Bike Shorts: How to Choose the Right Lane Positioning When Stopping Your Bike at an Intersection

There’s a lot to love about road cycling, but one unpleasant truth is unavoidable: You have to share the road with vehicles.

That fact is particularly apparent when it comes to getting through intersections. Often, when you stop at an intersection on your bike, you’ll look around and realize you’re just one small, exposed person amid a sea of heavy steel. If you have a run-in with one of them, you don’t stand a chance. 

In that moment, how you set yourself when you stop at the intersection will go a long way toward ensuring your safety. It all comes down to positioning your bike correctly, and that depends on whether you’re turning left, going straight or turning right through the intersection.

“Many cyclists get in the proper position for two of these three directions but get in the wrong position for the third,” notes long-time cycling coach Darryl MacKenzie.

Read on to make sure you know the right place to be for all three scenarios. 

When Turning Left or Going Right

These two options are fairly intuitive, and most cyclists naturally do the right thing when stopping at an intersection. 

If you’re preparing to turn left, stop in the center of the left-turn lane (or leftmost lane), just as you would in an automobile. In situations with multiple left-turn lanes, choose the one all that way to the right. This keeps the traffic behind you and prevents cars from trying to swerve around once you start to turn.

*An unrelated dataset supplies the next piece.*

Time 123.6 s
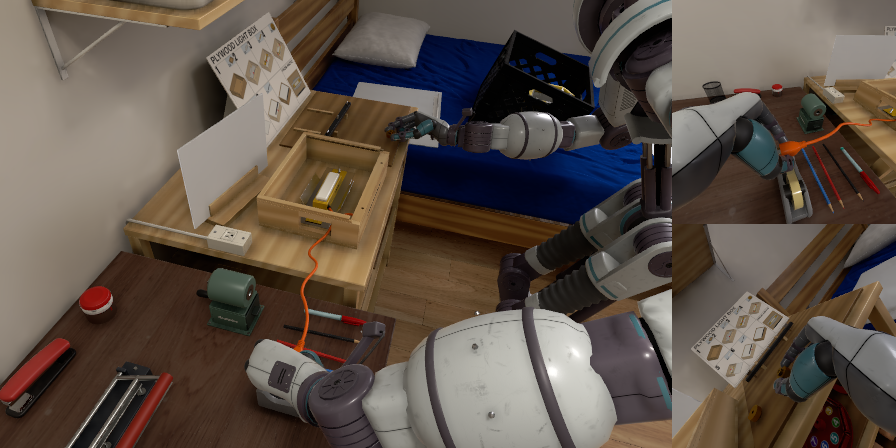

Similarly, when preparing to turn right, you should get in the right-hand turn lane (or farthest-right lane) and stay in the center of the lane to turn right. Again, you’re trying to force traffic to stay behind you as you turn rather than go around you, and you want to make it clear to the driver behind you what you’re about to do.

The big idea? Act as you would in a car so that drivers treat you like one. 

When Going Straight 

Here’s where it gets tricky. 

When preparing to go straight through an intersection, many cyclists have a bad habit of pulling over to the right to lean on or be near the curb at the side of the road. But doing this leads drivers to think you’re turning right, and they’ll pull up to your left when you stop at the intersection.

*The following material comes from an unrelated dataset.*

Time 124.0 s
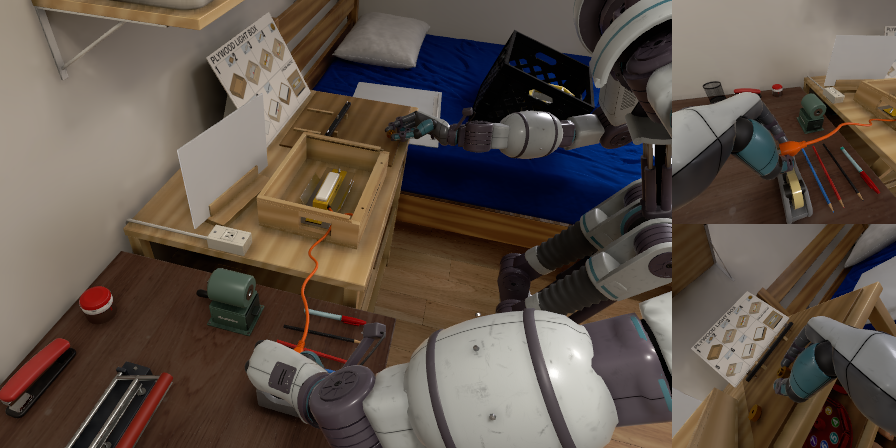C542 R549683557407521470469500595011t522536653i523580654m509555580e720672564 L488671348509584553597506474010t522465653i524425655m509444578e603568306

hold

If that driver plans to turn right, they may pull ahead of you when the light turns green and cut right in front as you begin to pedal straight through the intersection. Even more dangerous (and more likely) is a scenario in which a driver comes up from your rear as the light turns green, then swipes in front of you to turn right as you’re starting to go straight. In both cases, you may get hit directly or swiped by the right side of a car as it’s turning in front of you. 

To avoid this problem, Darryl offers two key bits of wisdom.

“Never position yourself to the right of a right-hand turning car,” he says. “And always stay in the middle unless there’s enough room to ride side by side with the vehicle.”

In other words, the best thing to do is take the full lane so that no one tries to go around you or turn in front of you. As with left and right turns, the more you act like a car, the more they’ll treat you like one.

The Big Picture

All of that could be considered the “micro-picture” of how to navigate safely through intersections on a bike. But we can make it even simpler by distilling it down to one macro-point.

“If you’re turning left, get in the left-bound land,” says Darryl. “If you’re turning right, get in the right-bound lane. And if you’re going straight, don’t be in the right-hand lane.”